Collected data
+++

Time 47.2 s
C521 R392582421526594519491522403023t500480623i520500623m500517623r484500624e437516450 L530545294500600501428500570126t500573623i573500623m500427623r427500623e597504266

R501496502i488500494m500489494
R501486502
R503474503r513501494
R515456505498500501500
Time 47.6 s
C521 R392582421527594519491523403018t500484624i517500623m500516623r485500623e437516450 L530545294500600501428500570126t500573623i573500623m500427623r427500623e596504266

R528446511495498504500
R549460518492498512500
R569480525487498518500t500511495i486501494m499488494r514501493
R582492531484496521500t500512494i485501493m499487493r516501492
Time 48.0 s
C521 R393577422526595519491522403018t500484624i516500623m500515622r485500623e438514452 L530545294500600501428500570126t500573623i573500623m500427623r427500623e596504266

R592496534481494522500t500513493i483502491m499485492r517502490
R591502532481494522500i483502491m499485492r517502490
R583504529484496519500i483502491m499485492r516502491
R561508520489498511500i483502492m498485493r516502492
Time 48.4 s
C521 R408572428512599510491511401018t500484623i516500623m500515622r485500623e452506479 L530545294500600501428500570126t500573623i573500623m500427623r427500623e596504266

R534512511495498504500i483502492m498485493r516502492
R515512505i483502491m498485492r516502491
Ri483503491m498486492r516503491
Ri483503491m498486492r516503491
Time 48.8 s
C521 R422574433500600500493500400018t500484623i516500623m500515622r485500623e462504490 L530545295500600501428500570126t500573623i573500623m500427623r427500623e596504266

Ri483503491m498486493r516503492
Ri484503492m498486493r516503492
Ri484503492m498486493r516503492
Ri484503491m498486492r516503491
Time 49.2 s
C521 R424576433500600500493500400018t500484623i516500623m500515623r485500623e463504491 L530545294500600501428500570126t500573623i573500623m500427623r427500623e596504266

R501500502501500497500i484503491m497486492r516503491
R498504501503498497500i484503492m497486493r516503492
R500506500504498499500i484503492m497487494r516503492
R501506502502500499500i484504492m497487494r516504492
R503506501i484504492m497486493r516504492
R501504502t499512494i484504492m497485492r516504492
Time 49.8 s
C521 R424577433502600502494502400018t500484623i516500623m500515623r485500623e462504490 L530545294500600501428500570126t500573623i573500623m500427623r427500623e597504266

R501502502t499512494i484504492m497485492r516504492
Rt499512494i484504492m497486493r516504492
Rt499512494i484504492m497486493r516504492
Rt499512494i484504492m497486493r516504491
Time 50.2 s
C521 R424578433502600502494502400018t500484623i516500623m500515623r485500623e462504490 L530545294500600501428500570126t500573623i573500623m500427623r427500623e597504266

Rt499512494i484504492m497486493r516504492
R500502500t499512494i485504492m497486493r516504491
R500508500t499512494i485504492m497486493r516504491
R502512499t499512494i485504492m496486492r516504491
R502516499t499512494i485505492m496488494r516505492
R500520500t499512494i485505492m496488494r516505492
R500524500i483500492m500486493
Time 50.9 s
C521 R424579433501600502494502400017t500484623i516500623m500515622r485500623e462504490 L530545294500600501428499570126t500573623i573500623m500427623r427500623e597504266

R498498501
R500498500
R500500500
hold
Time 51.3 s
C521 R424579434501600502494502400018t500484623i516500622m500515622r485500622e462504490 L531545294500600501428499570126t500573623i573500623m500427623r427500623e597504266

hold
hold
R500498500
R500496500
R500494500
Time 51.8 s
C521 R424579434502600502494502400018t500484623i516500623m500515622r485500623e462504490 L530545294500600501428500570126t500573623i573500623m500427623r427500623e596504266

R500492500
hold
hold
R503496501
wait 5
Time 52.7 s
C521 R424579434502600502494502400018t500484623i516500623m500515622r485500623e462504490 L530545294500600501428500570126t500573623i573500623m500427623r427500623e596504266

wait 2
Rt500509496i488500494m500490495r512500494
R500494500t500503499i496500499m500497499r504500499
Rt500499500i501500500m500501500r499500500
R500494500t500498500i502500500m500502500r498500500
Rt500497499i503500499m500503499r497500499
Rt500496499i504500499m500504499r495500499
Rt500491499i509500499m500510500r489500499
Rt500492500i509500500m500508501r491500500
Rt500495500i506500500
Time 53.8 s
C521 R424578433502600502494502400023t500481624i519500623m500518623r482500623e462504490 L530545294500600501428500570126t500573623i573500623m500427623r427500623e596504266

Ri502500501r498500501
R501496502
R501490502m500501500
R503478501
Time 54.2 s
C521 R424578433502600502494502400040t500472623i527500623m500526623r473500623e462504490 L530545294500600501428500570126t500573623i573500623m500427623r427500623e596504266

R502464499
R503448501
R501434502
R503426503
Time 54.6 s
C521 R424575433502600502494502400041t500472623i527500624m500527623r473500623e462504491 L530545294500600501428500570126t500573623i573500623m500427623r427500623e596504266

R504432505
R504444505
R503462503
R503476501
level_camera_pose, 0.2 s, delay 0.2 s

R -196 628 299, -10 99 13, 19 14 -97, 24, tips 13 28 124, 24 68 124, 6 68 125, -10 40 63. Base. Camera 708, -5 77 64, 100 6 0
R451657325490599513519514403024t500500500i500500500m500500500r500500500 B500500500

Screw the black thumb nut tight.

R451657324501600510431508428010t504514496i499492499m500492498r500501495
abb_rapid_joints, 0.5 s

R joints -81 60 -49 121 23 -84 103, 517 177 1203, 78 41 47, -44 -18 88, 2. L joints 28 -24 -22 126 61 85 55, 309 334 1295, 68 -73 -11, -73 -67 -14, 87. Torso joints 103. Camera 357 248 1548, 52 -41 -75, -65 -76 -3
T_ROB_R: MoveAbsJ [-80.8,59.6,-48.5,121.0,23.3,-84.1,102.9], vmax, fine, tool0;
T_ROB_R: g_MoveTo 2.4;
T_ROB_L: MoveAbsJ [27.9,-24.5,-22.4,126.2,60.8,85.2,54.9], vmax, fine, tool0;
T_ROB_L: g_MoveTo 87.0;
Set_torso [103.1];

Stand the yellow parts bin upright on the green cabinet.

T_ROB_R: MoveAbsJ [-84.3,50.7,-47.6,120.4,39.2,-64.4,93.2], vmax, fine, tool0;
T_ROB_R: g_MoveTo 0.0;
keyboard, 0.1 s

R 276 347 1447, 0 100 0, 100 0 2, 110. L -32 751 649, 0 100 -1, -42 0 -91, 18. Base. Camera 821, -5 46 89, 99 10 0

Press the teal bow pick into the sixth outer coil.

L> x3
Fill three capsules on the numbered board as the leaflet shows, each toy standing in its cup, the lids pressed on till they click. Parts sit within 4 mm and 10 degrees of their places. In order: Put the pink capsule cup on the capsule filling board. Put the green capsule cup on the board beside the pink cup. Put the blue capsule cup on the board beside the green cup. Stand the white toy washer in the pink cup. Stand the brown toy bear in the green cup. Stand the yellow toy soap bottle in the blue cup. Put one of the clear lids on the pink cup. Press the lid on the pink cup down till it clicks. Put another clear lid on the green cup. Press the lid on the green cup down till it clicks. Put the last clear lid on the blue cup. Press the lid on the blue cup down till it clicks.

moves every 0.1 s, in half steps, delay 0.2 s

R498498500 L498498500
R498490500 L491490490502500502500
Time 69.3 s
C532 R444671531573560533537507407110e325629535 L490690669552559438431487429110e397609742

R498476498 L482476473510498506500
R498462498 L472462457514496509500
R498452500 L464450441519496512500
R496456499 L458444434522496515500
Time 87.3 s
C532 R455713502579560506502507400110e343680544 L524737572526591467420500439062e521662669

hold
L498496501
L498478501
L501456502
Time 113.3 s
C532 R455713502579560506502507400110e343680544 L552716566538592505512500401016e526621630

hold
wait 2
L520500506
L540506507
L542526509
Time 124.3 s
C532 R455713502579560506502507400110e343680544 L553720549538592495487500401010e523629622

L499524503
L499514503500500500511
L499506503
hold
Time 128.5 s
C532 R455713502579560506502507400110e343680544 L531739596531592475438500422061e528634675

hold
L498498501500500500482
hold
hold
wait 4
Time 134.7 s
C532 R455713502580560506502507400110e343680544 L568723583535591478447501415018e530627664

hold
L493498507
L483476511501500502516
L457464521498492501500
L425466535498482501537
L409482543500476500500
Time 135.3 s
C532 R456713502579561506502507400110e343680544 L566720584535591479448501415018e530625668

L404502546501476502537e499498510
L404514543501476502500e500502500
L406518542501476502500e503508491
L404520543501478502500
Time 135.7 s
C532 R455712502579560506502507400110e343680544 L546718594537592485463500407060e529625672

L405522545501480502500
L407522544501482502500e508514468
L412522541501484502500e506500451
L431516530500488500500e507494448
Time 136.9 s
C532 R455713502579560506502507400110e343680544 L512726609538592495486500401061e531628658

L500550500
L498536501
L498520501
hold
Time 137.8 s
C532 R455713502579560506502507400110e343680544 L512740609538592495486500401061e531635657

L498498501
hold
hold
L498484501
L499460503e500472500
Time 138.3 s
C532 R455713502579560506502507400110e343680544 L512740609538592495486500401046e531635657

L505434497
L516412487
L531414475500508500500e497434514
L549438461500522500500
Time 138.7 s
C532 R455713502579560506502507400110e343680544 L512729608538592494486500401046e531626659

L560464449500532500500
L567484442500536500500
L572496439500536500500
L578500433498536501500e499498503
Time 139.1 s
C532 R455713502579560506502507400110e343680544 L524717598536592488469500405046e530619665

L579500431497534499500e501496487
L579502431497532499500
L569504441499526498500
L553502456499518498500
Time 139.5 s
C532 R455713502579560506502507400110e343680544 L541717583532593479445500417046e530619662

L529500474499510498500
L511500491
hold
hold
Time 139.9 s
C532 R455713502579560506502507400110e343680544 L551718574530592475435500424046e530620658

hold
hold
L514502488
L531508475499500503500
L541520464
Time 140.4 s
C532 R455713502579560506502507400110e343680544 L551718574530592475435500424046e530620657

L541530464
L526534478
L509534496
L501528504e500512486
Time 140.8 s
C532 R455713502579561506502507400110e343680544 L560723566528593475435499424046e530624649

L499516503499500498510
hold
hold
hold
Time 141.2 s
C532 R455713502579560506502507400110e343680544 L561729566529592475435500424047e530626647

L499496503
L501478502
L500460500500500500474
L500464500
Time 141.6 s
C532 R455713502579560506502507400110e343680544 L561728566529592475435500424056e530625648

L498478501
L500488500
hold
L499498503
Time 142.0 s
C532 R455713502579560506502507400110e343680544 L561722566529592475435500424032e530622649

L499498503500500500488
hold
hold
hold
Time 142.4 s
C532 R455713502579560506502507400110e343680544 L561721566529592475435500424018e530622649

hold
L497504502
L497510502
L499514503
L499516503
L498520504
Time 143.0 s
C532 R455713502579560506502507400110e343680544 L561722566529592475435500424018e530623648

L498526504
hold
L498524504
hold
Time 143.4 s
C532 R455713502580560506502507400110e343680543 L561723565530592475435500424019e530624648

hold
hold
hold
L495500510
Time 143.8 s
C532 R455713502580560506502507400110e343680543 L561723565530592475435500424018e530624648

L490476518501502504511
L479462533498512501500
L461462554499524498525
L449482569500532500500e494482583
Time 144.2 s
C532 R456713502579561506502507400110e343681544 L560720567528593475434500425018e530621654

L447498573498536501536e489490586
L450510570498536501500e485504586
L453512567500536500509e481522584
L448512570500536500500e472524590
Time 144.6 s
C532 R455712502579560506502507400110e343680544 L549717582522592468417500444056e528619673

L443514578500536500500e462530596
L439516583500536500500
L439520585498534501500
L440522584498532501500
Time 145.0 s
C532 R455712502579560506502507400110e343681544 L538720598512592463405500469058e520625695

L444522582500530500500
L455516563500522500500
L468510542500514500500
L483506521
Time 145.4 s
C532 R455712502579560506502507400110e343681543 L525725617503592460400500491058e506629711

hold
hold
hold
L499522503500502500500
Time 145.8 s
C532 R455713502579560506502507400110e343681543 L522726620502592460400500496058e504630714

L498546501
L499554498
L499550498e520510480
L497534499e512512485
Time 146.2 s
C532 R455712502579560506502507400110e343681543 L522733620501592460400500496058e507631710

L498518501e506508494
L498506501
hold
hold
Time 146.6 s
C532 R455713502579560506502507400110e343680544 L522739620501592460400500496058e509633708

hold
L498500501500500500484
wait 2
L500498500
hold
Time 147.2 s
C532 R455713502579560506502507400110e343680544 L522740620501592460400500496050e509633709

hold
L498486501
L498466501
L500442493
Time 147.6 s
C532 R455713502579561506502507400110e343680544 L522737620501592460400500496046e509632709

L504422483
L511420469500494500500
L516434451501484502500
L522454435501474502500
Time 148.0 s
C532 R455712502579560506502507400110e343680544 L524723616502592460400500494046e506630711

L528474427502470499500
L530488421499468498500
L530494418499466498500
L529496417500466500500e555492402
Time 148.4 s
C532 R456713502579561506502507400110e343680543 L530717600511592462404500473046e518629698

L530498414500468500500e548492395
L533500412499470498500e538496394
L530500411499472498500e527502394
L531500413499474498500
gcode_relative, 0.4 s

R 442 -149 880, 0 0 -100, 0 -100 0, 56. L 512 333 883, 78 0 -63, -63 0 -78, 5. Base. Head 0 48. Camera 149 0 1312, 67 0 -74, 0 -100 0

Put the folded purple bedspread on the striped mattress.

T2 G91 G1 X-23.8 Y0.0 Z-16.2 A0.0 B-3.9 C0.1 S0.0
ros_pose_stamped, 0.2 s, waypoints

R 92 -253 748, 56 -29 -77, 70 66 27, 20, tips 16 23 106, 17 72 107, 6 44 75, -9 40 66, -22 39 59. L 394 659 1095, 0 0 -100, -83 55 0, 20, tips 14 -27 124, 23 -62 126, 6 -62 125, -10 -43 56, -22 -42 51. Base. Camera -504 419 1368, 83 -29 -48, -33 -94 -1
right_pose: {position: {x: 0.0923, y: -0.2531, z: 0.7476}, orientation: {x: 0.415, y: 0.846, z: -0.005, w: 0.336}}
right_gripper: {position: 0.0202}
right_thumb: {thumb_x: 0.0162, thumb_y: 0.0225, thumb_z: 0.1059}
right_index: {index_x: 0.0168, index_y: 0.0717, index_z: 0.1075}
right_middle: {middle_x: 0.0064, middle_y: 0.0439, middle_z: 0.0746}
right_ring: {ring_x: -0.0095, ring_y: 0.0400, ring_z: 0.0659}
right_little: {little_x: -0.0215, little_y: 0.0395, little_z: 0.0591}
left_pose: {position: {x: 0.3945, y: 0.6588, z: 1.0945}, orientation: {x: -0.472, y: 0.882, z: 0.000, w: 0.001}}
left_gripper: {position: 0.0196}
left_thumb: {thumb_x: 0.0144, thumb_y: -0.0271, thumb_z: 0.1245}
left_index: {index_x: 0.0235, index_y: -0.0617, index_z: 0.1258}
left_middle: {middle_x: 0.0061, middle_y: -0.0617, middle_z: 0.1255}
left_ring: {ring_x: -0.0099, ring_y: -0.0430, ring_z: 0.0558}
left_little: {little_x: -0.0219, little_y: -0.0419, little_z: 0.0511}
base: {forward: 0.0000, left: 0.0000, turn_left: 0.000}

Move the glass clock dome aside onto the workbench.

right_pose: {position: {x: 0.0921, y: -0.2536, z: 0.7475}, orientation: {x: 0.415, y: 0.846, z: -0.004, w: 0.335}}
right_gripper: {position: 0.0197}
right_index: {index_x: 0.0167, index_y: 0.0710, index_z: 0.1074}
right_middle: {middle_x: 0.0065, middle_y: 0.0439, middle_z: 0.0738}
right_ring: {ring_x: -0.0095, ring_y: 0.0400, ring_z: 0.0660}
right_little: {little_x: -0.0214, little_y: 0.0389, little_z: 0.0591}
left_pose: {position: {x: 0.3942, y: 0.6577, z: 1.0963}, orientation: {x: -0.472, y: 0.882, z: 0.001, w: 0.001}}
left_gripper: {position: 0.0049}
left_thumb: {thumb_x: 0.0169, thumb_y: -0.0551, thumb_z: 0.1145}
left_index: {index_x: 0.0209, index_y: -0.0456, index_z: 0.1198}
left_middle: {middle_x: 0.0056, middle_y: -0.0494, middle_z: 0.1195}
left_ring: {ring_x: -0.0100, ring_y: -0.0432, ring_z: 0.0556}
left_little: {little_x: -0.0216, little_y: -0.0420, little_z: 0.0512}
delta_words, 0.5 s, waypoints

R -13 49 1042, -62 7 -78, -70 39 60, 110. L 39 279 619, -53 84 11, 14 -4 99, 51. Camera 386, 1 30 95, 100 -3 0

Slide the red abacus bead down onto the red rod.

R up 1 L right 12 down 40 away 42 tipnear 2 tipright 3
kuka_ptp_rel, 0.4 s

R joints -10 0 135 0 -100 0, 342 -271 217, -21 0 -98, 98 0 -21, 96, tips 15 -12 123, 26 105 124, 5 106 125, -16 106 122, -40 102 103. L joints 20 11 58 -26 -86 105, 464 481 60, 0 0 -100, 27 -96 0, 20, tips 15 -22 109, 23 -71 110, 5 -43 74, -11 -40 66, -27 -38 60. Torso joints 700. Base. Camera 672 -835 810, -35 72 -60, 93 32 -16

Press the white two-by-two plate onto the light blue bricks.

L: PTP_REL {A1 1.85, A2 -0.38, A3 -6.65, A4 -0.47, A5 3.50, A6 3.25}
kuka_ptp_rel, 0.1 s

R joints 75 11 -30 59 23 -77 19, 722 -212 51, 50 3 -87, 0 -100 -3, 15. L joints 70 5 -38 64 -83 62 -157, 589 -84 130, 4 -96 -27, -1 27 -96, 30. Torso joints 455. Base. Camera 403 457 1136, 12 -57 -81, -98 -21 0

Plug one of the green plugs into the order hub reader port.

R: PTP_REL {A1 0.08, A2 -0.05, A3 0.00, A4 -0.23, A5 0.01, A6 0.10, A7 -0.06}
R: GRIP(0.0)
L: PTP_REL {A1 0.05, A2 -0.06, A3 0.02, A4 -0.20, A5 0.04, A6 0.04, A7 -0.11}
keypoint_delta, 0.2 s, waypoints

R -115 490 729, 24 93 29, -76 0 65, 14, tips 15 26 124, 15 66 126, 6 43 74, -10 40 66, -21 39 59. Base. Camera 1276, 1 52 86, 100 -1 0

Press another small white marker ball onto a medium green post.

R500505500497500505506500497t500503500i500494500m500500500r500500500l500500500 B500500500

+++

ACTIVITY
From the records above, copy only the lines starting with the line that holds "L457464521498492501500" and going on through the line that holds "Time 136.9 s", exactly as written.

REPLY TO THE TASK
L457464521498492501500
L425466535498482501537
L409482543500476500500
Time 135.3 s
C532 R456713502579561506502507400110e343680544 L566720584535591479448501415018e530625668

L404502546501476502537e499498510
L404514543501476502500e500502500
L406518542501476502500e503508491
L404520543501478502500
Time 135.7 s
C532 R455712502579560506502507400110e343680544 L546718594537592485463500407060e529625672

L405522545501480502500
L407522544501482502500e508514468
L412522541501484502500e506500451
L431516530500488500500e507494448
Time 136.9 s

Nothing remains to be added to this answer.